Oikonomia/3 - Riches et pauvres : c'est ainsi que le christianisme a adopté l'éthique romaine, plus à la portée de tous.

par Luigino Bruni

Publié sur Avvenire le 26/01/2020

« Ils pensent posséder alors qu'ils sont possédés ; ils ne sont pas maîtres de leurs richesses, mais vendus à elles. »

Cyprien de Carthage, De lapsis

Quelle part des Évangiles est entrée dans l'éthique économique européenne ? Pas grand-chose. Le rôle décisif de Saint Augustin.

Le capitalisme fait avec le christianisme quelque chose d'analogue à ce que le christianisme avait fait avec l'Empire romain, quand, à partir du quatrième siècle, il s’est substitué à sa culture et à sa religion en s'en nourrissant.

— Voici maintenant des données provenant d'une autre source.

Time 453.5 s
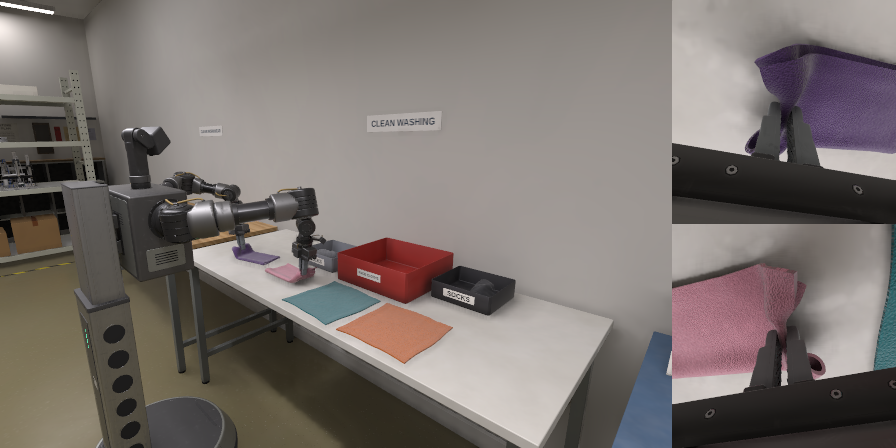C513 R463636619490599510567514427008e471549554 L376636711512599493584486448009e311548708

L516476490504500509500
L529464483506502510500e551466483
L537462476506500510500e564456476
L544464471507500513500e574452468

Si donc, en suivant volontiers Walter Benjamin, nous disons que le capitalisme s'est développé en tant que "parasite" du christianisme, nous devrons dire que bien des siècles plus tôt, c'est le christianisme qui s'était développé, dans le sens où nous le verrons, en tant que parasite du monde romain, en déposant son œuf dans un autre nid.

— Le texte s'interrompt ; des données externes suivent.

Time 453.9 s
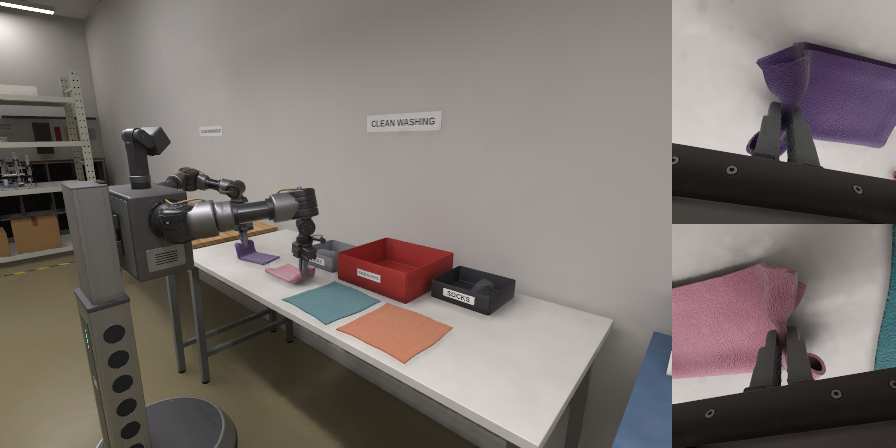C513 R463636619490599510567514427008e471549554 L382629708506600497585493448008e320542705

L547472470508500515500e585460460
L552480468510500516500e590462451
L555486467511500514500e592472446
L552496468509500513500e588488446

Commençons par une question : qu'en est-il de la vision économique des Évangiles et du Nouveau Testament qui est entrée dans la christianitas médiévale et donc dans l'ethos de l'Occident ? L'éthique économique du Nouveau Testament n'est pas simple. Parce qu'il n'a jamais été facile d'associer la parabole des talents avec celle de l’ouvrier de la dernière heure, l'éthique du "bon samaritain" avec celle de "l'intendant malhonnête" - où apparaît une seule fois dans les Évangiles le mot oikonomia. Jésus appelait les pauvres "heureux", mais lui-même n'était pas stricto sensu un pauvre, et il n’excluait pas les riches parmi ses proches (Matthieu, Zachée, Joseph d'Arimathie...). Quelques considérations sur les biens et les richesses ont très vite occupé une place particulière. La première est l'histoire du "riche" (connu sous le nom de "jeune homme riche"), où Jésus, en réponse à sa demande d' "obtenir la vie éternelle", lui a indiqué la "seule chose" qui lui manque encore : « Vends tout ce que vous as, donne-le aux pauvres, puis viens et suis-moi . » Après quoi, devant son refus, il a formulé l'une de ses maximes "économiques" les plus célèbres - celle qui parle de l'homme riche, du chameau et du chas de l'aiguille (Marc 10, 18-22). Une vision critique de la richesse, qui rejoint la grande tradition prophétique biblique (Amos, Isaïe), Job et le Qoelet. En même temps, nous devons garder à l'esprit que la critique de la richesse contraste avec une autre mentalité bien présente dans la Bible, celle qui considère les biens comme une bénédiction de Dieu et comme un signe de sa justice envers des personnes (par exemple Abraham et les patriarches).

L'autre grand "lieu économique" du Nouveau Testament est le chapitre IV des Actes des Apôtres qui relate la communion des biens pratiquée par chrétiens de Jérusalem : « La multitude de ceux qui étaient devenus croyants avait un seul cœur et une seule âme ; et personne ne disait que ses biens lui appartenaient en propre, mais ils avaient tout en commun. » (4,32). Ici, à propos de la communion, nous trouvons la distinction entre l'usage et la propriété des biens, qui, plusieurs siècles après, deviendra centrale avec le mouvement franciscain.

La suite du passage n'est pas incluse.